SageMaker Canvas: Analyze Your LinkedIn Data With No Code!
Learn to analyze LinkedIn data effortlessly using Amazon SageMaker Canvas. This article shows how to extract valuable insights without a single line of code.
Published Jan 26, 2024
I like to sum up everything I work on: projects, physical activity, self-education. And my social media presence is not an exception. Especially I like studying my LinkedIn analytics: how many impressions do I have? Was the last post something essential for my network?
But like all the consolidated dashboards, the LinkedIn dashboard has its limitations: you cannot go beyond the default analytics or extract the details you need.
Happily, there is a way to download the data and query it in a no-code way! Amazon SageMaker Canvas added the ability to use natural language for data preparation. Let’s see how can we leverage the power of this service to explore and extract insights from the LinkedIn analytics data in a no-code mode.
For example, you can ask your data questions! How many followers have I got for the last 365 days? What about last month? What was the day with the most impressions received? What about engagements?
No-code data exploration is not limited to asking questions: you can ask to visualize different columns' relationships. Plot a tendency of followers, impressions, and engagements over time, find a correlation between them, and detect possible anomalies.
In the same way, you can process data: rename columns, change column format, drop columns, and clean outliers. If you are happy with a given data manipulation, you can automate its execution by adding it to steps.
On your LinkedIn profile page, go to the Analytics section and select ‘Show all analytics’. You will then see the dashboard page. Click whether on the ‘Post impressions’ or ‘Followers’ card. Then, on the Analytics page, to get more interesting results, make sure to set the period to 365 days. Download the results using the ‘Export’ button on the top right.
Note: for facilitating the future data preprocessing in SageMaker Canvas, several preparation steps were made: first and third Excel spreadsheets (Engagement and Followers) were saved as separate CSV files; first empty rows and summarizing rows were deleted.

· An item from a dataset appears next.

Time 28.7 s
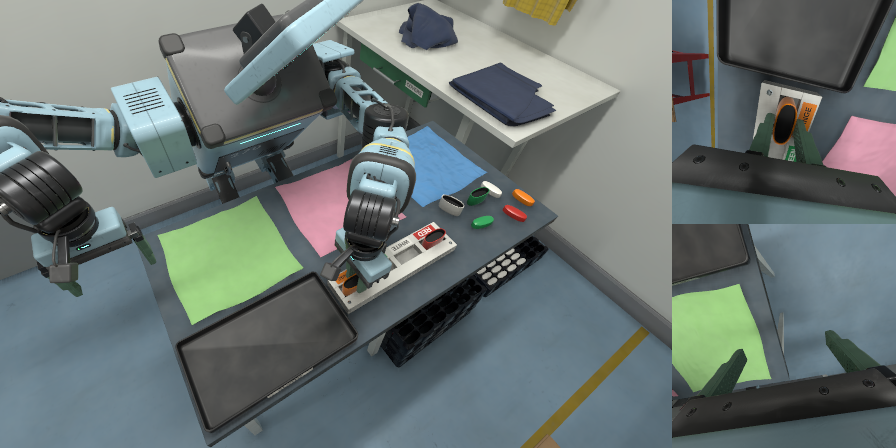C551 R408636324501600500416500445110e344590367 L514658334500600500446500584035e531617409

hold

To test the no-code data prep feature, make sure to:
- run SageMaker Canvas data prep in the same AWS Region as the Region where you're running your model. Chat for data prep is available in the US East (N. Virginia), US West (Oregon), and Europe (Frankfurt) AWS Regions
- submit your use case and request access to the Anthropic Claude model in the Amazon Bedrock. For more information, see Add model access.
- make sure that the domain you use for running SageMaker Canvas has AmazonSageMakerCanvasAIServicesAccess policy. In my case, this policy was added by default while creating a new domain.

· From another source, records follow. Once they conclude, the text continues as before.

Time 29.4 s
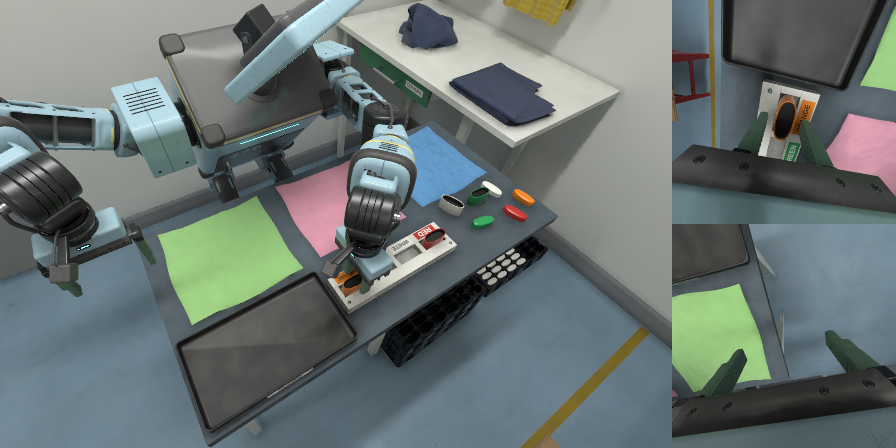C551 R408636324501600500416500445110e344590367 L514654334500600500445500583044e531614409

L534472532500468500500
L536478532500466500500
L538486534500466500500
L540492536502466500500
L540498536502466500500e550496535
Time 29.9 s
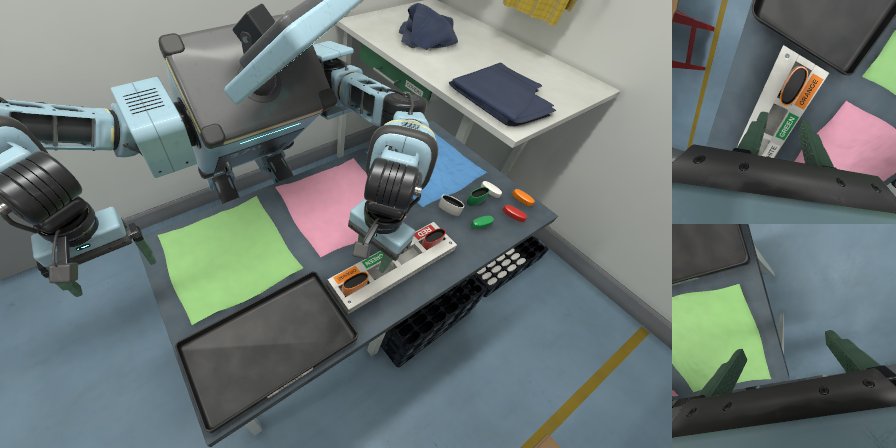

You can find out more about the SageMaker Canvas data prep feature in the official documentation.
If you navigate to SageMaker inside your AWS account, you can spot Canvas on the left-hand side. If your account doesn’t have any created domain in the current region (remember to select N. Virginia, Oregon, or Frankfurt), you will need to Create a SageMaker domain. Then select Set up for single user (Quick setup) and click the ‘Set Up’ button.

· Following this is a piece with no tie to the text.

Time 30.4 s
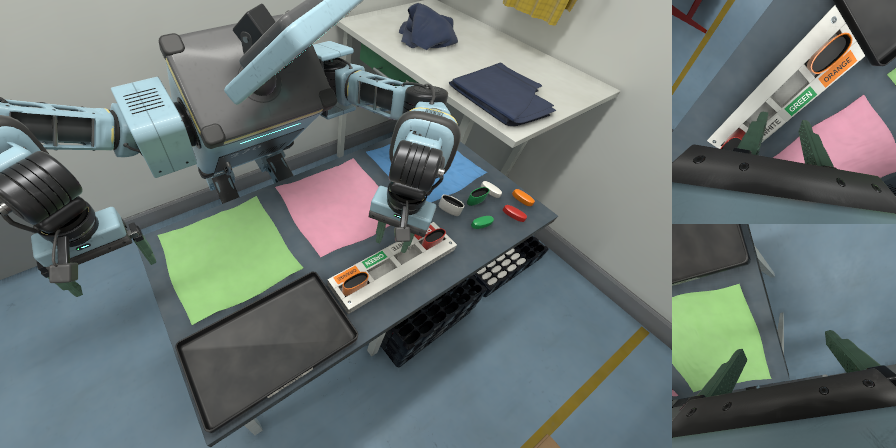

Once the creation process is finished (typically it takes a few minutes) go back to the Canvas and in the Get Started window click the ‘Open Canvas’ button. SageMaker Studio Canvas opens in a new browser tab, and in a few minutes, an application will be created.
If you are curious to learn more about the SageMaker domains, check out domain documentation.
Once your SageMaker Canvas is ready, navigate to the Data Wrangel. You can see several default datasets already available there.
Let’s create new datasets by importing the data. On the right side click on the Create button and select Tabular from the drop-down list. Give your dataset a name (for example, Followers) and select a corresponding file to upload. Alternatively, you can first upload your files to S3 and use it as a Data Source instead of the Local Upload.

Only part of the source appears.